«...
—Éstos gastan en un día lo que nosotros en un mes.
—Cuando se han tenido cinco mil libras esterlinas de renta anual y esta
cantidad se reduce a
mil, el que lo sufre es pobre —señaló Jim—. Cuando se tiene la
costumbre de pasar el invierno en la Costa Azul, y que varios criados le sirvan
a uno, parece que se está en la miseria si es preciso limitarse a una sola
sirvienta y pasar el día encerrado en casa. Veo a muchas de estas personas en
la estación; tenían la costumbre de viajar en primera, y como han perdido su dinero,
han de hacerlo ahora en tercera, pero eso no les impide ser amables con
nosotros e incluso darnos una buena propina. ¡No sucede lo mismo con esos
nuevos ricos que llevan maletas de piel de cocodrilo y dan flacas gratificaciones!

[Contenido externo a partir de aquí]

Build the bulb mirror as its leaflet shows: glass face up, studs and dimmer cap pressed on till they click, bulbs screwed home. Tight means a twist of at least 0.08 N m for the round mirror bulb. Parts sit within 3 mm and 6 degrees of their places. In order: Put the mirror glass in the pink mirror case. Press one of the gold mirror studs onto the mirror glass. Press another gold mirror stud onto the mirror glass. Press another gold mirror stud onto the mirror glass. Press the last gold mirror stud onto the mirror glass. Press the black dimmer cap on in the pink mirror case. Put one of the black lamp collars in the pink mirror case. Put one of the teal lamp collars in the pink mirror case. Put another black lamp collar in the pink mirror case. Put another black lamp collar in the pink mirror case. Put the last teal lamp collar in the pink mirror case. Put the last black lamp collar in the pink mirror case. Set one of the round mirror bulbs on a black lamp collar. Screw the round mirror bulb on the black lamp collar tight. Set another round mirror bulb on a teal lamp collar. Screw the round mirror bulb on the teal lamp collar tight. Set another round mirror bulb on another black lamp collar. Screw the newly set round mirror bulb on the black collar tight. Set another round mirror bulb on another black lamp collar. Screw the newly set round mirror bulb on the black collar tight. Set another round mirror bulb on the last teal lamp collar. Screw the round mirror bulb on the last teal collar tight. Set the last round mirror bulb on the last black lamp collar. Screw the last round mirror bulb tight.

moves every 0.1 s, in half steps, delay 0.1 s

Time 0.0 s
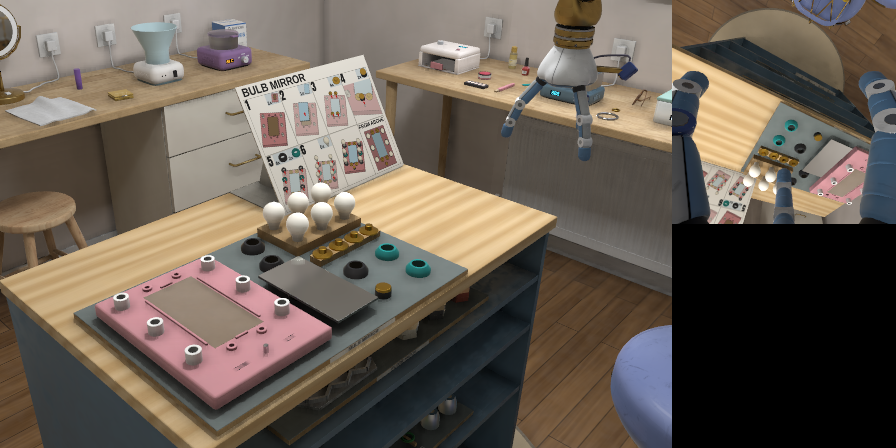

—Siempre has tenido debilidad por los aristócratas, Jim.
—¡Mamá pretende que soy un bolchevique! No es mal contraste. Pero creo
que yo procuro, sencillamente, ser justo. Mi divisa es: «Vivir y dejar vivir».
Sin embargo, ciertos días se le mostraba la vida como un problema
insoluble. Todos aquellos jóvenes elegantes llevaban una vida muy fácil.
Conducían magníficos coches y frecuentemente les acompañaban bellísimas chicas.
Pero cuanto poseían lo debían al dinero, que no era suyo, sino de sus padres
que lo habían ganado. La suerte les había hecho nacer en el distrito situado al
norte de la estación Victoria y no en el sur, en cualquiera de sus callejuelas.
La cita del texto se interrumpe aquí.